How about training? Back in January 2008 when law firms were more concerned about attracting and retaining good associates than they are now, the New York Times found firms attacking enormous associate attrition rates with initiatives aimed at keeping the keepers. But even that didn’t always extend to giving billable credit for training.

For example, the Times wrote, “Strasburger & Price, a national firm based in Dallas, announced last October [2007] that it was decreasing the hours new associates were expected to log, to 1,600 from 1,920 annually. (Lest you think those lawyers will be able to go home early, however, note that newcomers will now be asked to spend 550 hours a year in training sessions and shadowing senior lawyers.)”

According to the NALP directory, Strasberger’s policy is unchanged, but at least it’s transparent. Many big law counterparts have remained opaque.

Consider the public positions of the three firms in the WSJ article — Debevoise & Plimpton; Milbank, Tweed, Hadley & McCoy; and Skadden, Arps, Slate, Meagher & Flom. In their current NALP listings, none discloses its average associate billables for 2009 or 2010. But that doesn’t mean those in charge aren’t watching hours closely.

According to the Journal, “Debevoise said its associate billable hours rose by more than 10% in 2010 and are up by even more so far this year.” To what? The article doesn’t say — and neither does the firm.

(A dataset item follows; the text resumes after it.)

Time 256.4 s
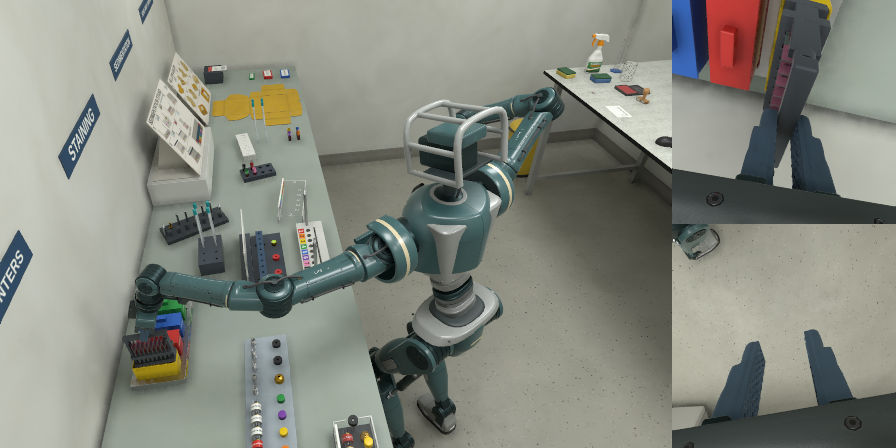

Earlier this year, Milbank’s chairman, Mel Immergut, noted that billables were up, but “still low compared to what [they have] historically been.” Again, no hint of what those levels were or are.

Skadden’s culture is no secret. It became the subject of unwanted attention after one of its associates, Lisa Johnstone, died in June at age 32 — reportedly after weeks of extremely long hours.

All three firms state on their NALP forms that they have no minimum billable hours requirement. Debevoise’s website says that billable and pro bono hours “are monitored by partners to assure an associate’s full involvement in our practice and to attempt to spread workloads fairly.”

So perhaps there’s no need to worry about how those 160 business-education training hours get counted after all. Debevoise cares only about assuring full involvement and fairness for its associates, not whether they meet a minimum number of billables. Like many firms, Milbank actually uses its training programs as a sales tool: “Get paid to go to Harvard,” its website proudly proclaims. Skadden will always be Skadden.

But give credit where it’s deserved: Debevoise ranked an impressive 16th in overall mid-level associate satisfaction this year. Milbank and Skadden fared less well — placing 68th and 69th, respectively, out of 126. (The unfortunate backstory is that overall satisfaction for the survey group dropped to another record low.)

Interestingly, all three responded to this query on the NALP form:

“Billable hours credit for training time.”

Debevoise and Milbank answered “Y.” Skadden said “N.”

“Credit” toward what? Unless billables matter to evaluating or compensating associates, wouldn’t firms without a minimum requirement answer “N/A”?

Maybe their stated answers are typos.